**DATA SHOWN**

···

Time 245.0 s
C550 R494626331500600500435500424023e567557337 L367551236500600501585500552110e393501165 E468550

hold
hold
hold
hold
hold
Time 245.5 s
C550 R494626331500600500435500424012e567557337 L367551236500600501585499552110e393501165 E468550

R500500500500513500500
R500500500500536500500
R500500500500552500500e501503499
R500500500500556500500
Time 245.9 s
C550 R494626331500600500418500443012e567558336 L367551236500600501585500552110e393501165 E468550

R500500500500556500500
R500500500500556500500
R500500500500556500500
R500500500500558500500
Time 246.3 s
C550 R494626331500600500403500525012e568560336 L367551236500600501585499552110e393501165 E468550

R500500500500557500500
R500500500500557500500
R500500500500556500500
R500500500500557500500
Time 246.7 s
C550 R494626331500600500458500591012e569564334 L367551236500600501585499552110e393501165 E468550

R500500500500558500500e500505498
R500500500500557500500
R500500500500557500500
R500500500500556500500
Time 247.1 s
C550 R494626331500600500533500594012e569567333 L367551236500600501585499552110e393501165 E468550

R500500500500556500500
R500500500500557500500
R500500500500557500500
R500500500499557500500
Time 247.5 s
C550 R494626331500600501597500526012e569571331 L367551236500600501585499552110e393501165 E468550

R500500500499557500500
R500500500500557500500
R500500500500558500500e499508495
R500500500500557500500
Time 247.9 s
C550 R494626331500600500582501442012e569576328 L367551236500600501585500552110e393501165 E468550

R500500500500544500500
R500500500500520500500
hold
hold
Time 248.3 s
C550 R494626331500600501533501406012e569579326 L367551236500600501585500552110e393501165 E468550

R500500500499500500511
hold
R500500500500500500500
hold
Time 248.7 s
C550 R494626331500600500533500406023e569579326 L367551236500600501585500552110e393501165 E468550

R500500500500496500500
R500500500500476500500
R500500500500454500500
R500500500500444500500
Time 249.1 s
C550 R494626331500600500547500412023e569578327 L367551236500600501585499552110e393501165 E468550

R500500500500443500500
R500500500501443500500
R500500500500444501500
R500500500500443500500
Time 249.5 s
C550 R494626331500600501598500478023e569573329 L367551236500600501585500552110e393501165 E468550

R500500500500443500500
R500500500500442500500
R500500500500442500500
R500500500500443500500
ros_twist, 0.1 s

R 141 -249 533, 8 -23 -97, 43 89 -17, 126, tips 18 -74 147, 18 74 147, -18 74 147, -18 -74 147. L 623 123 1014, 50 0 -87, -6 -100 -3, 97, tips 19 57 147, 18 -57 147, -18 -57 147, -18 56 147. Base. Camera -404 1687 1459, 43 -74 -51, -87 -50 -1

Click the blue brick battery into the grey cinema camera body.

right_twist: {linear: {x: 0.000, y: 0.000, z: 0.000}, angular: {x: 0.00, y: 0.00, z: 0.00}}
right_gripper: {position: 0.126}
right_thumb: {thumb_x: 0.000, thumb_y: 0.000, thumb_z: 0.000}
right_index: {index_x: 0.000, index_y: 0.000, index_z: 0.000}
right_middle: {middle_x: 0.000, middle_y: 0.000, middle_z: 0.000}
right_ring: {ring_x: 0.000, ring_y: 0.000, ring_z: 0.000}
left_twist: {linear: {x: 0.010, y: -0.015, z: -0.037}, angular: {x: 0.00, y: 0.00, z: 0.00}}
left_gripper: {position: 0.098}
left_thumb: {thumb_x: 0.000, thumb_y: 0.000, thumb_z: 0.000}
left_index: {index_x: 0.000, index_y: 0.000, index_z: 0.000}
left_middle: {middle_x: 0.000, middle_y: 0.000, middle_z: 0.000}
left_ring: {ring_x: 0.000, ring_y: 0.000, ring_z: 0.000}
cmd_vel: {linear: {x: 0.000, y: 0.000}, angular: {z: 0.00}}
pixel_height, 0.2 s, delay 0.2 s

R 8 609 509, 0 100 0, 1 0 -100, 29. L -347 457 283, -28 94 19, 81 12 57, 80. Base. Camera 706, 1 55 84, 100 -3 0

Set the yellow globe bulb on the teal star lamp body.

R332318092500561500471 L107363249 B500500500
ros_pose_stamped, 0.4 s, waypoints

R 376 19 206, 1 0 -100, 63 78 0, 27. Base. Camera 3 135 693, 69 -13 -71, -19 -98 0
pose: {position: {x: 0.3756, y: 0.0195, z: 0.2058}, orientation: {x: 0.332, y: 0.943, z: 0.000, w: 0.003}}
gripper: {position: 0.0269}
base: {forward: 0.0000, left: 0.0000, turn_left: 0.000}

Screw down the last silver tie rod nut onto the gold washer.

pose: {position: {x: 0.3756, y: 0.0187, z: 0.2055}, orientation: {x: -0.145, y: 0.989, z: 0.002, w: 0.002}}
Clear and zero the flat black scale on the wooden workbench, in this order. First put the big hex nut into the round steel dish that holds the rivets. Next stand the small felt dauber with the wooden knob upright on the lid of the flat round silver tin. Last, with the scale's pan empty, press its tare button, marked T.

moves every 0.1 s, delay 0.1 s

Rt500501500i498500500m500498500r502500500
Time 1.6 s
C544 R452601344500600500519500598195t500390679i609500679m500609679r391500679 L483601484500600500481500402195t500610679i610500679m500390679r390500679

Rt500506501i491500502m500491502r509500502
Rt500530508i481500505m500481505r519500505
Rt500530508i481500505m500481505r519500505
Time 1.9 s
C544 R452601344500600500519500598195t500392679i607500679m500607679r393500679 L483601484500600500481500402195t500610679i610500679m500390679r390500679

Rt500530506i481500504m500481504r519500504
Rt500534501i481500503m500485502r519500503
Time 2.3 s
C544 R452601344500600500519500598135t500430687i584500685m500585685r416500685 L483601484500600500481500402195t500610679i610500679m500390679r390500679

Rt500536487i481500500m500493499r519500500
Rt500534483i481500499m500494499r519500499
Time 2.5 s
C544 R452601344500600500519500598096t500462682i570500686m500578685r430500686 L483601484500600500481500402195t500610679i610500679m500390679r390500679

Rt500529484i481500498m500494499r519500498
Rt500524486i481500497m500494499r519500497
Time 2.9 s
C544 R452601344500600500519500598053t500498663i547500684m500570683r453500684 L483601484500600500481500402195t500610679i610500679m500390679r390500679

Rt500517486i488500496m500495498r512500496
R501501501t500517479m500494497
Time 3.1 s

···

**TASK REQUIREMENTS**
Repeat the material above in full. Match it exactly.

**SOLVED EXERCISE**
Time 245.0 s
C550 R494626331500600500435500424023e567557337 L367551236500600501585500552110e393501165 E468550

hold
hold
hold
hold
hold
Time 245.5 s
C550 R494626331500600500435500424012e567557337 L367551236500600501585499552110e393501165 E468550

R500500500500513500500
R500500500500536500500
R500500500500552500500e501503499
R500500500500556500500
Time 245.9 s
C550 R494626331500600500418500443012e567558336 L367551236500600501585500552110e393501165 E468550

R500500500500556500500
R500500500500556500500
R500500500500556500500
R500500500500558500500
Time 246.3 s
C550 R494626331500600500403500525012e568560336 L367551236500600501585499552110e393501165 E468550

R500500500500557500500
R500500500500557500500
R500500500500556500500
R500500500500557500500
Time 246.7 s
C550 R494626331500600500458500591012e569564334 L367551236500600501585499552110e393501165 E468550

R500500500500558500500e500505498
R500500500500557500500
R500500500500557500500
R500500500500556500500
Time 247.1 s
C550 R494626331500600500533500594012e569567333 L367551236500600501585499552110e393501165 E468550

R500500500500556500500
R500500500500557500500
R500500500500557500500
R500500500499557500500
Time 247.5 s
C550 R494626331500600501597500526012e569571331 L367551236500600501585499552110e393501165 E468550

R500500500499557500500
R500500500500557500500
R500500500500558500500e499508495
R500500500500557500500
Time 247.9 s
C550 R494626331500600500582501442012e569576328 L367551236500600501585500552110e393501165 E468550

R500500500500544500500
R500500500500520500500
hold
hold
Time 248.3 s
C550 R494626331500600501533501406012e569579326 L367551236500600501585500552110e393501165 E468550

R500500500499500500511
hold
R500500500500500500500
hold
Time 248.7 s
C550 R494626331500600500533500406023e569579326 L367551236500600501585500552110e393501165 E468550

R500500500500496500500
R500500500500476500500
R500500500500454500500
R500500500500444500500
Time 249.1 s
C550 R494626331500600500547500412023e569578327 L367551236500600501585499552110e393501165 E468550

R500500500500443500500
R500500500501443500500
R500500500500444501500
R500500500500443500500
Time 249.5 s
C550 R494626331500600501598500478023e569573329 L367551236500600501585500552110e393501165 E468550

R500500500500443500500
R500500500500442500500
R500500500500442500500
R500500500500443500500
ros_twist, 0.1 s

R 141 -249 533, 8 -23 -97, 43 89 -17, 126, tips 18 -74 147, 18 74 147, -18 74 147, -18 -74 147. L 623 123 1014, 50 0 -87, -6 -100 -3, 97, tips 19 57 147, 18 -57 147, -18 -57 147, -18 56 147. Base. Camera -404 1687 1459, 43 -74 -51, -87 -50 -1

Click the blue brick battery into the grey cinema camera body.

right_twist: {linear: {x: 0.000, y: 0.000, z: 0.000}, angular: {x: 0.00, y: 0.00, z: 0.00}}
right_gripper: {position: 0.126}
right_thumb: {thumb_x: 0.000, thumb_y: 0.000, thumb_z: 0.000}
right_index: {index_x: 0.000, index_y: 0.000, index_z: 0.000}
right_middle: {middle_x: 0.000, middle_y: 0.000, middle_z: 0.000}
right_ring: {ring_x: 0.000, ring_y: 0.000, ring_z: 0.000}
left_twist: {linear: {x: 0.010, y: -0.015, z: -0.037}, angular: {x: 0.00, y: 0.00, z: 0.00}}
left_gripper: {position: 0.098}
left_thumb: {thumb_x: 0.000, thumb_y: 0.000, thumb_z: 0.000}
left_index: {index_x: 0.000, index_y: 0.000, index_z: 0.000}
left_middle: {middle_x: 0.000, middle_y: 0.000, middle_z: 0.000}
left_ring: {ring_x: 0.000, ring_y: 0.000, ring_z: 0.000}
cmd_vel: {linear: {x: 0.000, y: 0.000}, angular: {z: 0.00}}
pixel_height, 0.2 s, delay 0.2 s

R 8 609 509, 0 100 0, 1 0 -100, 29. L -347 457 283, -28 94 19, 81 12 57, 80. Base. Camera 706, 1 55 84, 100 -3 0

Set the yellow globe bulb on the teal star lamp body.

R332318092500561500471 L107363249 B500500500
ros_pose_stamped, 0.4 s, waypoints

R 376 19 206, 1 0 -100, 63 78 0, 27. Base. Camera 3 135 693, 69 -13 -71, -19 -98 0
pose: {position: {x: 0.3756, y: 0.0195, z: 0.2058}, orientation: {x: 0.332, y: 0.943, z: 0.000, w: 0.003}}
gripper: {position: 0.0269}
base: {forward: 0.0000, left: 0.0000, turn_left: 0.000}

Screw down the last silver tie rod nut onto the gold washer.

pose: {position: {x: 0.3756, y: 0.0187, z: 0.2055}, orientation: {x: -0.145, y: 0.989, z: 0.002, w: 0.002}}
Clear and zero the flat black scale on the wooden workbench, in this order. First put the big hex nut into the round steel dish that holds the rivets. Next stand the small felt dauber with the wooden knob upright on the lid of the flat round silver tin. Last, with the scale's pan empty, press its tare button, marked T.

moves every 0.1 s, delay 0.1 s

Rt500501500i498500500m500498500r502500500
Time 1.6 s
C544 R452601344500600500519500598195t500390679i609500679m500609679r391500679 L483601484500600500481500402195t500610679i610500679m500390679r390500679

Rt500506501i491500502m500491502r509500502
Rt500530508i481500505m500481505r519500505
Rt500530508i481500505m500481505r519500505
Time 1.9 s
C544 R452601344500600500519500598195t500392679i607500679m500607679r393500679 L483601484500600500481500402195t500610679i610500679m500390679r390500679

Rt500530506i481500504m500481504r519500504
Rt500534501i481500503m500485502r519500503
Time 2.3 s
C544 R452601344500600500519500598135t500430687i584500685m500585685r416500685 L483601484500600500481500402195t500610679i610500679m500390679r390500679

Rt500536487i481500500m500493499r519500500
Rt500534483i481500499m500494499r519500499
Time 2.5 s
C544 R452601344500600500519500598096t500462682i570500686m500578685r430500686 L483601484500600500481500402195t500610679i610500679m500390679r390500679

Rt500529484i481500498m500494499r519500498
Rt500524486i481500497m500494499r519500497
Time 2.9 s
C544 R452601344500600500519500598053t500498663i547500684m500570683r453500684 L483601484500600500481500402195t500610679i610500679m500390679r390500679

Rt500517486i488500496m500495498r512500496
R501501501t500517479m500494497
Time 3.1 s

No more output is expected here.